Harnick wrote a well–received new English version of Franz Lehár’s Die lüstige Witwe (The Merry Widow) for the N.Y. City Opera in 1978. His translations of Jacques Demy’s lyrics for the songs of Michel Legrand were heard in a theatrical production of the film The Umbrellas of Cherbourg (N.Y., Jan. 2, 1979) for 36 performances Off–Broadway. He and Legrand then collaborated on a musical version of Charles Dickens’s novella A Christmas Carol that had regional tryouts in 1981 and 1982 without coming to Broadway. He did an English translation of Georges Bizet’s Carmen produced by Peter Brook in Paris in 1983. Dragons (N.Y., May 12, 1984), a musical for which he wrote the music, lyrics, and libretto, was given a workshop production of six performances Off–Broadway.
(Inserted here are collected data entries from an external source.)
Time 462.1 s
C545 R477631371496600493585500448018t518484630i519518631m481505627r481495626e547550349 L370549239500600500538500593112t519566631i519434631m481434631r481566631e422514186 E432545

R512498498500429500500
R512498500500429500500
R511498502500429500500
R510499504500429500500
He wrote the lyrics to Joe Raposo’s music for a stage version of A Wonderful Life (Washington, D.C., Nov. 15, 1991), and his work finally was heard again on Broadway when he contributed additional lyrics to Cyrano, The Musical (N.Y., Nov. 21, 1993), a show imported from the Netherlands, which ran 137 performances. He collaborated with Michel Legrand on the score of the animated children’s film Aaron’s Magic Village, which opened in September 1997.
Works
(only works for which Bock and Harnick, working together, were primary, credited songwriters are listed): musicals/revues (dates refer to N.Y. openings): The Body Beautiful (Jan. 23, 1958); Fiorello! (Nov. 23, 1959); Tenderloin (Oct. 17, 1960); She Loves Me (April 23, 1963); Fiddler on the Roof (Sept. 22, 1964); The Apple Tree (Oct. 18, 1966); The Rothschilds (Oct. 19, 1970). TELEVISION: The Canterville Ghost (Nov. 2, 1966). FILM: Fiddler on the Roof (1971).